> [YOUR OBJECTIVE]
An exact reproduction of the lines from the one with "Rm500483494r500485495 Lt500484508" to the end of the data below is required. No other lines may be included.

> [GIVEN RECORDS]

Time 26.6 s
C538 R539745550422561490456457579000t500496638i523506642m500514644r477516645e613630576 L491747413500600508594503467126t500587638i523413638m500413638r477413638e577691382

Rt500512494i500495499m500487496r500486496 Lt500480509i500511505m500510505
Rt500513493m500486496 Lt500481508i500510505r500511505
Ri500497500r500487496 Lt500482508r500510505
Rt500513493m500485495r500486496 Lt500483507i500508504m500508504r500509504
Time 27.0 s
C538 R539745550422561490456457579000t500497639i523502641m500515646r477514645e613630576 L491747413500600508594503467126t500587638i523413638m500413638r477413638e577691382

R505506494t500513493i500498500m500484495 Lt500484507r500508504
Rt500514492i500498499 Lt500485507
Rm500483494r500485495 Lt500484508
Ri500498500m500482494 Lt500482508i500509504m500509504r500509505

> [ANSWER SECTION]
Rm500483494r500485495 Lt500484508
Ri500498500m500482494 Lt500482508i500509504m500509504r500509505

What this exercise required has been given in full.